Avant la rencontre de Bagdad, l’administration américaine a
dit très clairement que les discussions privées avec l’Iran, le cas échéant,
seraient strictement limitées à la question de la sécurité en Irak. Loin d’atténuer
sa propagande sur les armes fournies par l’Iran aux insurgés irakiens,
Washington a utilisé la conférence comme tribune pour répéter ses allégations
non fondées. Malgré les dénégations de Washington, les questions de « l'intervention »
de l'Iran en Irak, de ses programmes d'armes nucléaires présumés et de son
« soutien au terrorisme » au Moyen-Orient ressemblent de plus en plus
à une justification pour la guerre.
Même en acceptant le changement d’attitude de
l’administration Bush, sa soi-disant diplomatie est une forme dangereuse de
politique d’ultimatum qui pourrait facilement précipiter un conflit militaire
avec l’Iran. Beaucoup plus probable, cependant, c’est que la Maison-Blanche,
confrontée à une opposition nationale de masse à la guerre et une résistance
provenant même de ses alliés internationaux les plus proches, est engagée dans
un complot diplomatique. Tout en exigeant toujours plus de l’Iran, la
diplomatie américaine vise à paraître raisonnable, au contraire d’un Iran « intransigeant ».
Dans un discours prononcé devant la Légion américaine mercredi dernier, le président Bush a carrément mis le fardeau sur l’Iran
et la Syrie de rencontrer les demandes américaines, déclarant que la conférence
de Bagdad allait être un « test pour savoir si l’Iran et la Syrie étaient vraiment intéressés à être des forces constructives en Irak ». Soulignant
la menace d’une attaque militaire, Bush insista pour dire que la diplomatie
échouerait si elle n’était pas appuyée par la force militaire. Ces commentaires
confirment ce que le vice-président Cheney a dit lors de sa visite du mois
dernier en Australie – que « toutes les options » demeuraient sur la
table durant les négociations avec l’Iran.

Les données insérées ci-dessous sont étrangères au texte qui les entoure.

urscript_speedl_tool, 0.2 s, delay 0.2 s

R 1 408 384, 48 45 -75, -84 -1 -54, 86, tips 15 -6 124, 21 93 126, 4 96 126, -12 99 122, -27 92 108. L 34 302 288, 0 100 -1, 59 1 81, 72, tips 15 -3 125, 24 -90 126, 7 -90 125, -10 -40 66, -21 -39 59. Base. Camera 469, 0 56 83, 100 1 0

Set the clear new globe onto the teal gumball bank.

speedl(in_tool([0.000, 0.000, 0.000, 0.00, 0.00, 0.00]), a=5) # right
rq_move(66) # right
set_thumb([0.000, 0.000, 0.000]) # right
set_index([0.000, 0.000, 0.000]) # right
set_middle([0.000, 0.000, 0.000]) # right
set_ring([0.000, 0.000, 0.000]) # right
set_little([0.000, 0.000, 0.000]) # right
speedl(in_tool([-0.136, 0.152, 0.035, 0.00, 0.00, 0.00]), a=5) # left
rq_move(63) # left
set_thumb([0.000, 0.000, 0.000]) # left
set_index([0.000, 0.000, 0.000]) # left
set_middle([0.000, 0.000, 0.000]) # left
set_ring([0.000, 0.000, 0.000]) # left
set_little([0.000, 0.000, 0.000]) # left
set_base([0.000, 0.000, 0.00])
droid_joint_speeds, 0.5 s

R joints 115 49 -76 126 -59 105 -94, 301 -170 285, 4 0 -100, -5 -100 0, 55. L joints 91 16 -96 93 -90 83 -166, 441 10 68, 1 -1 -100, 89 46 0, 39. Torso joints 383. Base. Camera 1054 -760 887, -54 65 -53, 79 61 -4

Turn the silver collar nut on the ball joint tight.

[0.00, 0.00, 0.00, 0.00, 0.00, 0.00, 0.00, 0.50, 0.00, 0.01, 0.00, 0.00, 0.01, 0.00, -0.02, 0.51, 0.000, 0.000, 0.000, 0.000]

Un éditorial paru dans le FinancialTimes de
Londres samedi, reflétait le pessimisme qui règne dans les cercles dirigeants
en Angleterre et en Europe sur la perspective de voir une solution diplomatique
à la confrontation américaine avec l’Iran. Intitulé « Comment faire un
point tournant de la conférence de Bagdad », il soutenait que la rencontre
pourrait devenir le début d’une offensive diplomatique régionale « menant à
une entente entre l’Iran et les Etats-Unis et l’Iran et ses voisins sunnites
arabes, et entre Israël et les Arabes… »
Résumant les perspectives, le journal déclare sur un ton
morne : « Les possibilités de voir cette administration dirigée par
le président George W. Bush, qui a tant fait pour déstabiliser le Moyen-Orient
et détruire la réputation et la crédibilité du monde islamique, saisir cette occasion
n’est pas, il faut l’avouer, très grande. Néanmoins, ce moment porte autant les
possibilités que les périls. »
Au lendemain de la conférence, on ne peut que conclure que
même cette morne évaluation est plus basée sur une appréciation hasardeuse que
sur une saine évaluation de la preuve.